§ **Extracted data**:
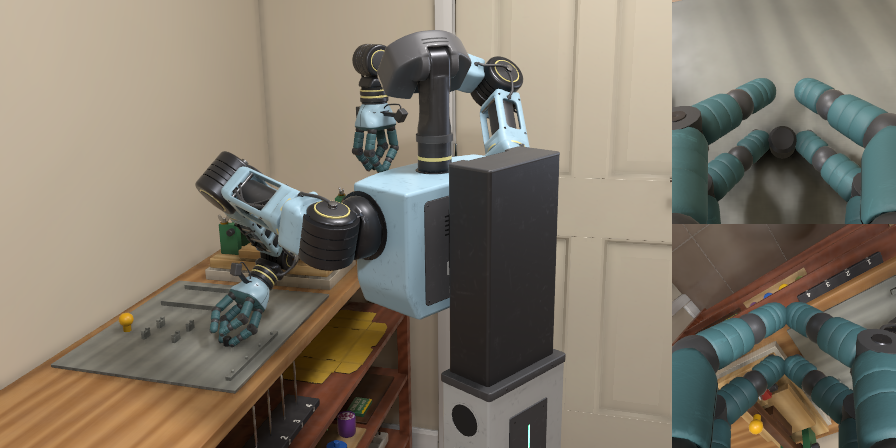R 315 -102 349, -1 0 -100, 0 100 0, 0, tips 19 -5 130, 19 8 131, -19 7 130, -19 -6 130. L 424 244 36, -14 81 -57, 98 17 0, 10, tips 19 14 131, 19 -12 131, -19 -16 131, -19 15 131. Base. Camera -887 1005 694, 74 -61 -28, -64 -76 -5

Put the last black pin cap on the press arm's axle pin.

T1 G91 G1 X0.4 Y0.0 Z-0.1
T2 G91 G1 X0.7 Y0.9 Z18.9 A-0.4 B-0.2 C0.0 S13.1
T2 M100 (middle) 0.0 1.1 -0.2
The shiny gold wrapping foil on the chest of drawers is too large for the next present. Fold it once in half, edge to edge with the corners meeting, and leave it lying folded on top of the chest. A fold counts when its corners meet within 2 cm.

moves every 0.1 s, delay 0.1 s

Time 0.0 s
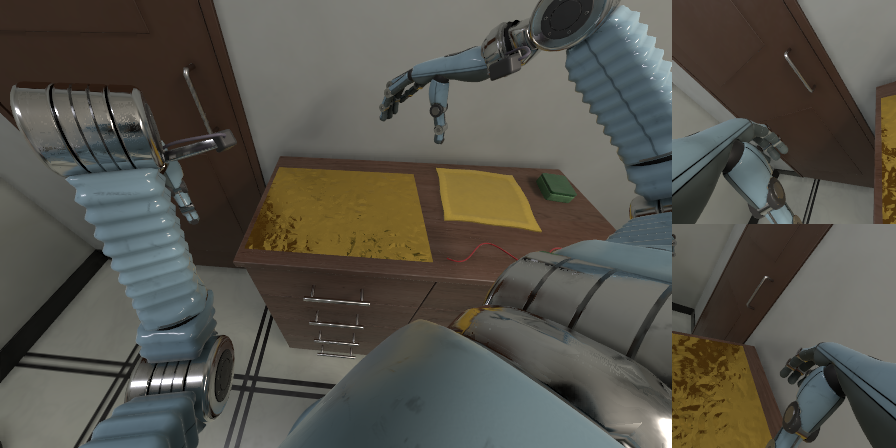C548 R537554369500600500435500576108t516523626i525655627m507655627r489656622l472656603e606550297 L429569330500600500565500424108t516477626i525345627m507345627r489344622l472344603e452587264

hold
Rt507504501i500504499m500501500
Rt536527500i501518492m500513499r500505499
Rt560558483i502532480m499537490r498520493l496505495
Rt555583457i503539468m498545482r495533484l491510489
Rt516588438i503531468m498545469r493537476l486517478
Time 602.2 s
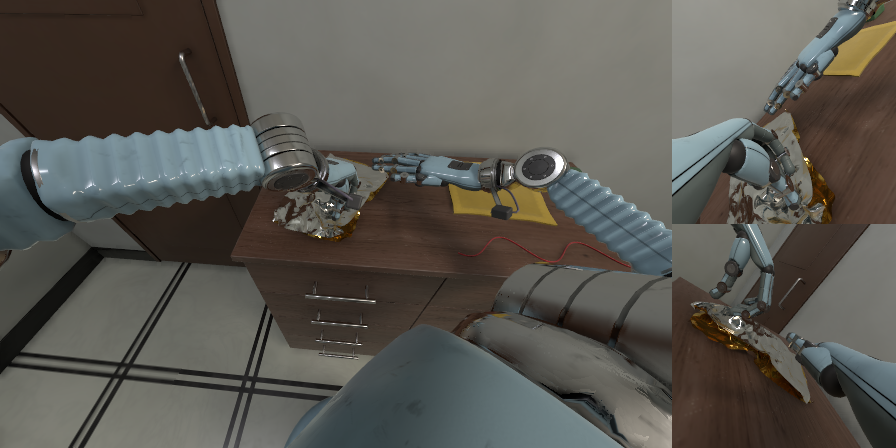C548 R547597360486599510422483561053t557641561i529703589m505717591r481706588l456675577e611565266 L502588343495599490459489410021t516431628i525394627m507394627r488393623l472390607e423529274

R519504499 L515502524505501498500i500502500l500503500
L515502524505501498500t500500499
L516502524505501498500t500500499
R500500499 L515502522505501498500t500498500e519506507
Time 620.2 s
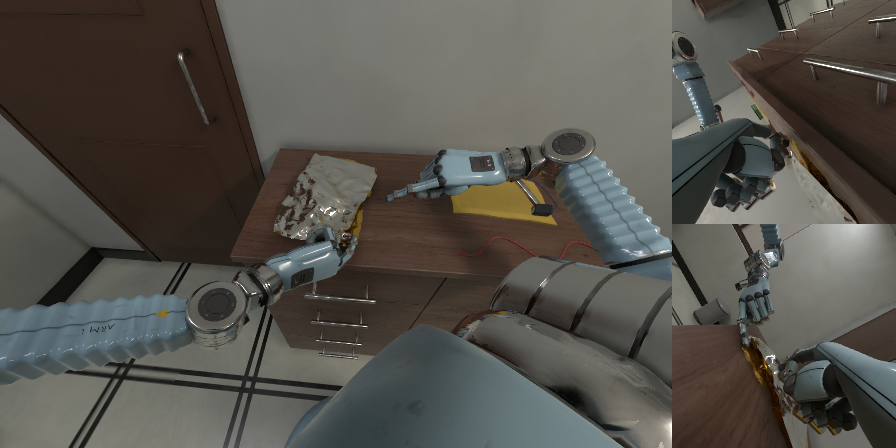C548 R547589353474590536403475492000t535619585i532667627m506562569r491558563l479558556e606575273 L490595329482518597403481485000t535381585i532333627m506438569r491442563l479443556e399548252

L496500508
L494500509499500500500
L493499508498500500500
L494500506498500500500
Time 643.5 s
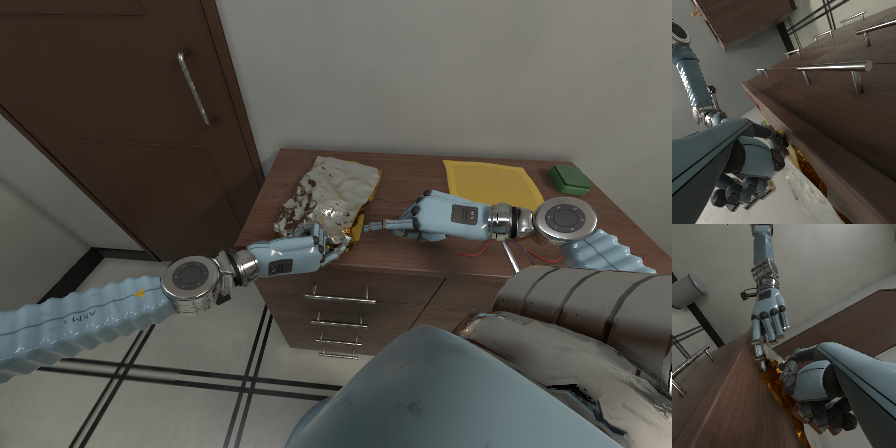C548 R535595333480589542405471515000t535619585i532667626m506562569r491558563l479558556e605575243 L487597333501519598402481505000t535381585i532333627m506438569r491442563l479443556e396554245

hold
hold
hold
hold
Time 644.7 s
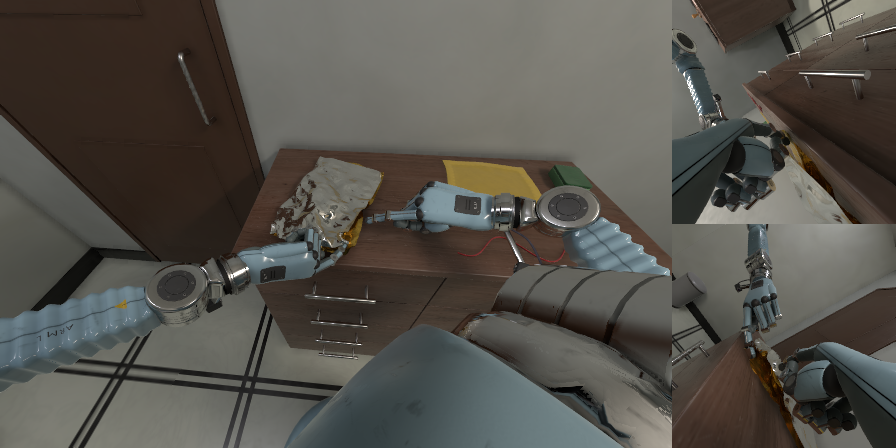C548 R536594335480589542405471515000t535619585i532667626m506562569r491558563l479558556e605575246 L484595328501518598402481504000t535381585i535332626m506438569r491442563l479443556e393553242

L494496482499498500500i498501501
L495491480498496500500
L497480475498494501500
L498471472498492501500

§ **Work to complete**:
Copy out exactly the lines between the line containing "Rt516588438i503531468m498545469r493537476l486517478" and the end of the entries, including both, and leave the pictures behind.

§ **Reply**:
Rt516588438i503531468m498545469r493537476l486517478
Time 602.2 s
C548 R547597360486599510422483561053t557641561i529703589m505717591r481706588l456675577e611565266 L502588343495599490459489410021t516431628i525394627m507394627r488393623l472390607e423529274

R519504499 L515502524505501498500i500502500l500503500
L515502524505501498500t500500499
L516502524505501498500t500500499
R500500499 L515502522505501498500t500498500e519506507
Time 620.2 s
C548 R547589353474590536403475492000t535619585i532667627m506562569r491558563l479558556e606575273 L490595329482518597403481485000t535381585i532333627m506438569r491442563l479443556e399548252

L496500508
L494500509499500500500
L493499508498500500500
L494500506498500500500
Time 643.5 s
C548 R535595333480589542405471515000t535619585i532667626m506562569r491558563l479558556e605575243 L487597333501519598402481505000t535381585i532333627m506438569r491442563l479443556e396554245

hold
hold
hold
hold
Time 644.7 s
C548 R536594335480589542405471515000t535619585i532667626m506562569r491558563l479558556e605575246 L484595328501518598402481504000t535381585i535332626m506438569r491442563l479443556e393553242

L494496482499498500500i498501501
L495491480498496500500
L497480475498494501500
L498471472498492501500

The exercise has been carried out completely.